Le bas-relief de la cour du Louvre porte un autre caractère, qui était aussi dans le talent de M. Chaudet, savoir, la grâce et l'élégance. Il représente la poésie avec ses deux plus illustres chantres Homère et Virgile. On y reconnaît l'imagination aimable et la pureté du goût de M. Chaudet.

Mais c'est principalement dans le groupe de Cyparisse qu'on retrouve toute la finesse de conception et la délicatesse de sentiment qui est répartie entre ses autres ouvrages. Le berger Cyparisse, favori d'Apollon, et à peine adolescent, tient dans ses bras un faon qu'il a blessé, et semble vouloir le consoler par ses caresses. La sensibilité se joint encore ici au mérite de la pensée : on dirait que le statuaire a été inspiré par le génie de Théocrite. Dans l'exécution, l'artiste a triomphé des plus grandes difficultés de l'art, en rendant avec pureté les formes et les contours de la jeunesse, qui, dans un pareil sujet. offrent le mélange de la grace féminine avec la vigueur naissante de l'autre sexe. Cette charmante statue, qui appartient encore à la veuve de M. Chaudet, est un monument que nous devons désirer de conserver en France pour l'honneur de l'école, et qui transmettra la gloire de son auteur aux siècles futurs.
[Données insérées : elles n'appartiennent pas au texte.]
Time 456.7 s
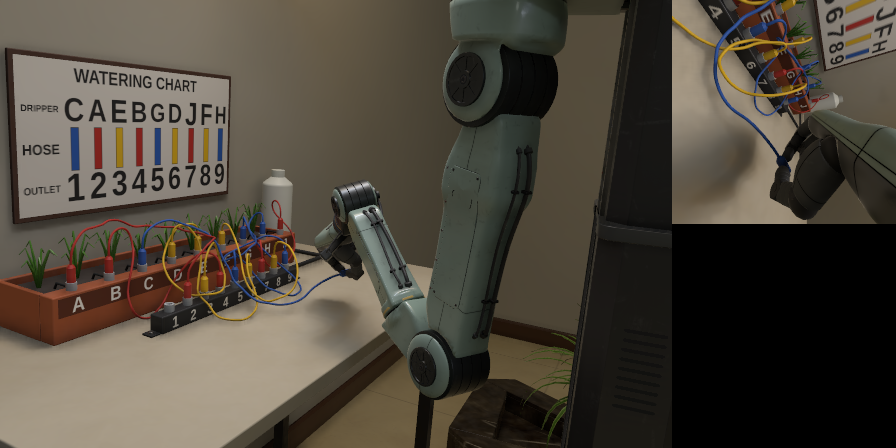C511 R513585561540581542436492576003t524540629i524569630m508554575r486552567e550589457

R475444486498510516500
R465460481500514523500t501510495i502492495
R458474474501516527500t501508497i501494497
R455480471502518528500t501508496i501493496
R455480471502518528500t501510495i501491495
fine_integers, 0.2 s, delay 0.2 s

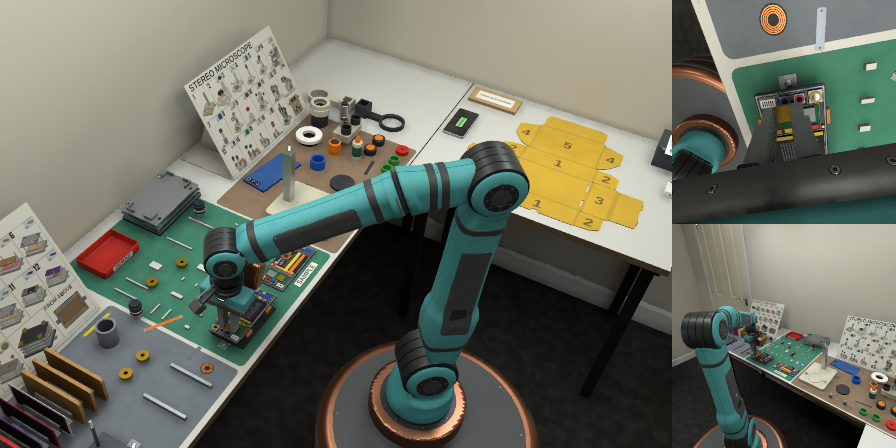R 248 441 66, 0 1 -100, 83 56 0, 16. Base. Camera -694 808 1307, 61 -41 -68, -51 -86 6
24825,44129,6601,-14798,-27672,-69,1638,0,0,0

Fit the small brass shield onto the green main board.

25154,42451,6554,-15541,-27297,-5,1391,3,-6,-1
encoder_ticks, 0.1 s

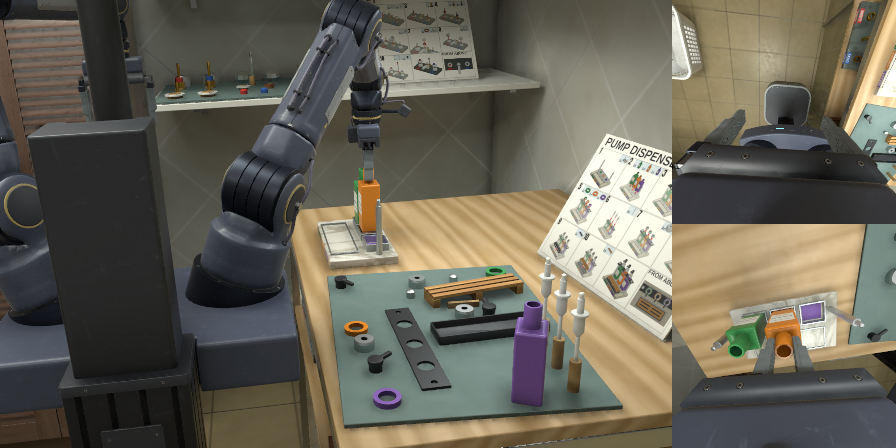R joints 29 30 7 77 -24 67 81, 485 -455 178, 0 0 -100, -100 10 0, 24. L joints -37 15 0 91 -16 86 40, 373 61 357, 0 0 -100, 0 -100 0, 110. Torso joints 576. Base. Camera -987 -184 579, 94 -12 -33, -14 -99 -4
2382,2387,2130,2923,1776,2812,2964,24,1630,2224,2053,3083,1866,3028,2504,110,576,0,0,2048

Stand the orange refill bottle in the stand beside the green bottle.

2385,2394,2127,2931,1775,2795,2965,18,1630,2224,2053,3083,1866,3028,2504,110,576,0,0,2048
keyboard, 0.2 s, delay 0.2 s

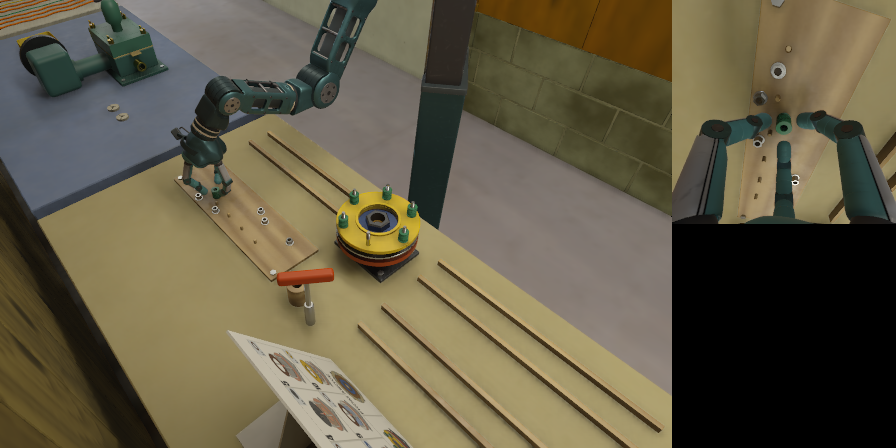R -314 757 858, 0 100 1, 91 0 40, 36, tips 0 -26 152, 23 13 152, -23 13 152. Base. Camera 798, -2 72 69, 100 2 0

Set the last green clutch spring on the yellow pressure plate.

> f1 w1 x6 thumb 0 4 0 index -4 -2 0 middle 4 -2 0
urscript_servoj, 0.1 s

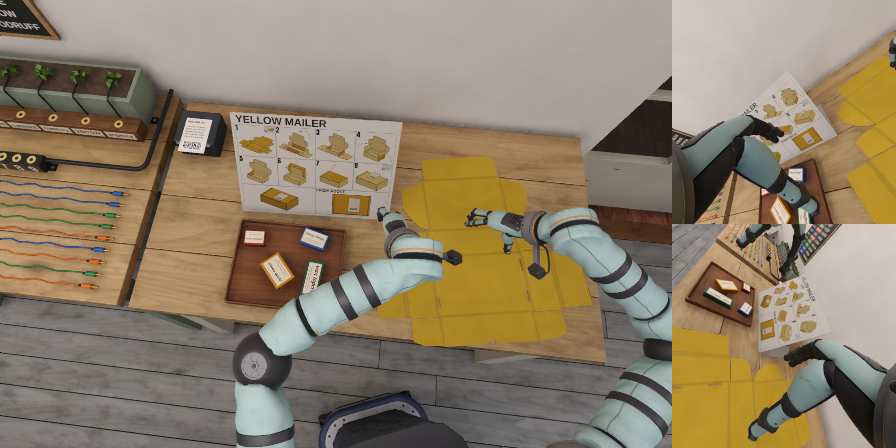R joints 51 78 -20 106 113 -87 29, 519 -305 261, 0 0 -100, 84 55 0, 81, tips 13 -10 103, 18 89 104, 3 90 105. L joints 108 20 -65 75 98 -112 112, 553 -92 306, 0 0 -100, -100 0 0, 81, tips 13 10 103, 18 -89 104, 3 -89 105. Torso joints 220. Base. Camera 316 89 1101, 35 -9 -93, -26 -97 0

Après cette élite des ouvrages de M. Chaudet, nous lui trouverions encore un assez grand nombre de titres pour une belle réputation. Ses statues de la Paix (3) et de Cincinnatus (4), le bas-relief dont il › a décoré le plafond de la première salle du Musée Napoléon, et qui

(3) Cette statue (de grandeur naturelle), qui a été exécutée en

argent, est placée dans le Palais Impérial des Tuileries.

(4) N'est encore qu'en plâtre, dans la salle du Sénat.